Recently, a new monolayer Group III–V material, two-dimensional boron phosphide (BP), with good thermodynamic stability, wide bandgap and ultra-high carrier mobility^29,30, has shown great potential for energy storage and energy conversion applications. The experimental realization of crystalline BP thin film has further suggested its possibility in practical use. Unfortunately, the thermal conductivity of 220–323 W/mK in BP monolayer^31,32 is rather high compared with other two-dimensional thermoelectric materials. To address this problem, the idea of using van der Waals interaction to reduce the lattice thermal conductivity has been applied. Mohanta et al.³³ designed a bilayer BP/MoS₂ heterojunction and reported a ZT value of up to 1.1 for p-type doping at 300 K. A theoretical ZT value as high as 1.8 at 1200 K in bilayer BP is also reported³². Apart from constructing van der Waals heterojunction, surface functionalization is another effective method to modulate the thermal and electronic transport properties in low-dimensional materials. For planar two-dimensional materials, the contribution of ZA phonons to the thermal transport can be reduced by functionalization due to the broken reflection symmetry, and thus leading to a reduced thermal conductivity^34,35. Recent theoretical study has also reported the enhancement of electronic figure of merit ZT_e in silicene by hydrogenation³⁶. Yet, little research has been done on the thermoelectric properties of two-dimensional BP, and the effect of functionalization has also been little discussed.

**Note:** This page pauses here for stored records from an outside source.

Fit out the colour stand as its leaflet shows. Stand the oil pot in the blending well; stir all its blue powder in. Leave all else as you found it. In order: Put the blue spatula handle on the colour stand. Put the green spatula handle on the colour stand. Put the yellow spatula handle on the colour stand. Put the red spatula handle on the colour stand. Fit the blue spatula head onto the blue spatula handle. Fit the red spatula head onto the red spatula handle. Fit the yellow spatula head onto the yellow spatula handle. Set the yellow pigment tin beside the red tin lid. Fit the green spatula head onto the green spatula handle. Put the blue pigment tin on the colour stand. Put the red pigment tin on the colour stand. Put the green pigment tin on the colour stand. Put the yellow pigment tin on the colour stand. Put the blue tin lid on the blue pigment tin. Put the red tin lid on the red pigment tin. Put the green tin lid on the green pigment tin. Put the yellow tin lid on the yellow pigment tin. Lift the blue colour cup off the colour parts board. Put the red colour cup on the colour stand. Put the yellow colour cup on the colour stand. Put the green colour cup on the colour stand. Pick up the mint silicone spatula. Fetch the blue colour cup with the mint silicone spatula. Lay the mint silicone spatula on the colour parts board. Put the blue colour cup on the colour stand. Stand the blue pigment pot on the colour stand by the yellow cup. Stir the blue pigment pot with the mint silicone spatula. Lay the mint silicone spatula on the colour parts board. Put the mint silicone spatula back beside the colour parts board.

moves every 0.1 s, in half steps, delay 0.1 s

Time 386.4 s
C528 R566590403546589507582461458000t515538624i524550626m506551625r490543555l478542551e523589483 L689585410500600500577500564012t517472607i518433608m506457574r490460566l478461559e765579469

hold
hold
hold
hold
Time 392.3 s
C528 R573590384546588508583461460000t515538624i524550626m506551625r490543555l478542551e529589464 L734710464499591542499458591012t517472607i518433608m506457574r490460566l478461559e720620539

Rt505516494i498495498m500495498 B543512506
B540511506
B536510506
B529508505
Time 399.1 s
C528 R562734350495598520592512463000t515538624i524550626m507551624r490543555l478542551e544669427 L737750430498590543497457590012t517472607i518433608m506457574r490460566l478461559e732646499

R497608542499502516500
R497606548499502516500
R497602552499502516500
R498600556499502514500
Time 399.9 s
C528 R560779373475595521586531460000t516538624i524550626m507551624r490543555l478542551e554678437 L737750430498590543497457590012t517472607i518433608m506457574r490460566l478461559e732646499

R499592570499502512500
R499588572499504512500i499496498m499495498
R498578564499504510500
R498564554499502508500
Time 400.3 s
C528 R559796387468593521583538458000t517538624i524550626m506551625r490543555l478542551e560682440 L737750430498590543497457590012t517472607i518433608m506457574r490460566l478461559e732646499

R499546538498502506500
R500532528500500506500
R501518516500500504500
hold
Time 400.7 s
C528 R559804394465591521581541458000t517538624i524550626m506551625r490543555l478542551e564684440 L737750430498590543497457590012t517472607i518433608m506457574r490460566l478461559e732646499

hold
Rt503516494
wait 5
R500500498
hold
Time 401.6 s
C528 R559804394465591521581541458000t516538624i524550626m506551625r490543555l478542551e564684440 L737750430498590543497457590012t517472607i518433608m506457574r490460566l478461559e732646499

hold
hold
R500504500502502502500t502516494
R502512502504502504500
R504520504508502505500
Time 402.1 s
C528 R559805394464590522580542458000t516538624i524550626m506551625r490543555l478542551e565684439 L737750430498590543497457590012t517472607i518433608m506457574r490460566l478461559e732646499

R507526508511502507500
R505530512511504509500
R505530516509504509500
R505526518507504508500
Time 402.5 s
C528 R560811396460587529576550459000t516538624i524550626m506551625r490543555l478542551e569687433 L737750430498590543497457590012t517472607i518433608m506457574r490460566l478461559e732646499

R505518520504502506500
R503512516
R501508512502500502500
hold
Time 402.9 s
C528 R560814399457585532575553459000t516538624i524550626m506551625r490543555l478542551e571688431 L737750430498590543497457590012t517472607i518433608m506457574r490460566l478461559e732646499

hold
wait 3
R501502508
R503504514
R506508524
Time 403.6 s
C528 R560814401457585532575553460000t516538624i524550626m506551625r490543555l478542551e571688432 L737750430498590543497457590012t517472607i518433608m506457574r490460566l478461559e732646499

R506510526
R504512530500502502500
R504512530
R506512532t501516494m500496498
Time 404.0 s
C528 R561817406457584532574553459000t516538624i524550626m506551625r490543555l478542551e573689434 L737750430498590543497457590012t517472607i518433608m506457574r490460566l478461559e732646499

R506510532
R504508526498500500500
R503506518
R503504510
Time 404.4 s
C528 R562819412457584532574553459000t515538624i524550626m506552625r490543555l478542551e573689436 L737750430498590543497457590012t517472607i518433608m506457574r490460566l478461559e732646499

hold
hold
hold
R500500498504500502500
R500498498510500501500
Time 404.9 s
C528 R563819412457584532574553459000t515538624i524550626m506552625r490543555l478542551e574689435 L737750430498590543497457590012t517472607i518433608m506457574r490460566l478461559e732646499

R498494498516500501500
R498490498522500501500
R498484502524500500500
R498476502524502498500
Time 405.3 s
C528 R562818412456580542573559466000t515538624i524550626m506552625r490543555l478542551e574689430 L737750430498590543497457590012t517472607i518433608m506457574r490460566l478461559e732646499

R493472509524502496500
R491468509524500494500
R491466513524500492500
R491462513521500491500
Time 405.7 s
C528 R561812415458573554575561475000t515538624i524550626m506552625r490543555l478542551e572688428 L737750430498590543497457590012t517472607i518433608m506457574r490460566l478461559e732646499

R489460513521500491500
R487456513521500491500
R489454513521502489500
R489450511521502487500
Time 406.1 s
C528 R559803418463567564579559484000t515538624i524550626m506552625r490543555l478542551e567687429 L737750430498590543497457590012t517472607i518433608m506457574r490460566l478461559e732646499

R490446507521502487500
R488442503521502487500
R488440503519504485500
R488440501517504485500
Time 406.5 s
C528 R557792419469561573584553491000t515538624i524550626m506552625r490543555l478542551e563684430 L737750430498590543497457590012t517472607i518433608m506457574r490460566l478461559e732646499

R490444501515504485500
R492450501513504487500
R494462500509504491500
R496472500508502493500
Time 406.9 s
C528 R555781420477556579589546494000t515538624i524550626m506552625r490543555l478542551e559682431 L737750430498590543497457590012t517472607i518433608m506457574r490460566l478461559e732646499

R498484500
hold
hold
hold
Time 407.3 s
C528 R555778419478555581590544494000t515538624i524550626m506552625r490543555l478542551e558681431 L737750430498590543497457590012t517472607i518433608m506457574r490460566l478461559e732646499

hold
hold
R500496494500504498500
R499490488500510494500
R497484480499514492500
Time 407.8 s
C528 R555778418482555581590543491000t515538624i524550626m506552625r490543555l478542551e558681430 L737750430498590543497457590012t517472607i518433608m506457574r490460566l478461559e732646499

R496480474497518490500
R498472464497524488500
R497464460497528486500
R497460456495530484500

Herein, the thermoelectric transport properties of two-dimensional BP as well as the effect of functionalization are investigated systematically by a first-principles approach in combination with Boltzmann transport theory. Our study provides insights into the thermoelectric properties of BP monolayer and the effect of functionalization.

Results and discussions

The optimized structures of BP and functionalized BP are shown in Fig. 1. Similar to h-BN, two-dimensional BP has a planar honeycomb structure with one boron atom and one phosphorus atom in a unit cell. The obtained lattice constant for BP is 3.21 Å. After functionalization, the planar structure is distorted. H-BP and F-BP exhibit slightly larger lattice constants (3.23 Å and 3.29 Å) and a low-buckled configuration. The B–P sublayer buckling height is 0.62 Å for F-BP and 0.56 Å for H-BP. These results are in good agreement with previous work³⁷. The calculated in-plane stiffness C_2D for BP, H-BP and F-BP are 137.31 J/m², 105.72 J/m² and 89.39 J/m², respectively. The C_2D of the modified material decreases due to the presence of the buckled structure, indicating that the material is easier to deform under tension. In particular, F-BP has greater buckling and a smaller C_2D.

Figure 1.

Top view and side view for (a) BP, (b) H-BP and (c) F-BP with corresponding phonon dispersions and density of states.

The phonon dispersions and density of states are also shown in Fig. 1. For BP, the acoustic branches have a wide range from 0 to 17 THz and are coupled with the out-of-plane flexure optical (ZO) modes, which will result in strong acoustic-optical phonon scattering. After functionalization, the acoustic branches are compressed to below 11 THz in H-BP and below 3.5 THz in F-BP. Besides, the ZO mode in H-BP and F-BP is no longer coupled with the acoustic branches due to the buckling effect³⁸. The presence of an acoustic-optical gap is beneficial to suppress the optical-acoustic phonon scattering. As observed in the phonon density of states, the light H atom contributes a lot in high-frequency vibrations while the heavy F atom affects the low-frequency phonon modes greatly.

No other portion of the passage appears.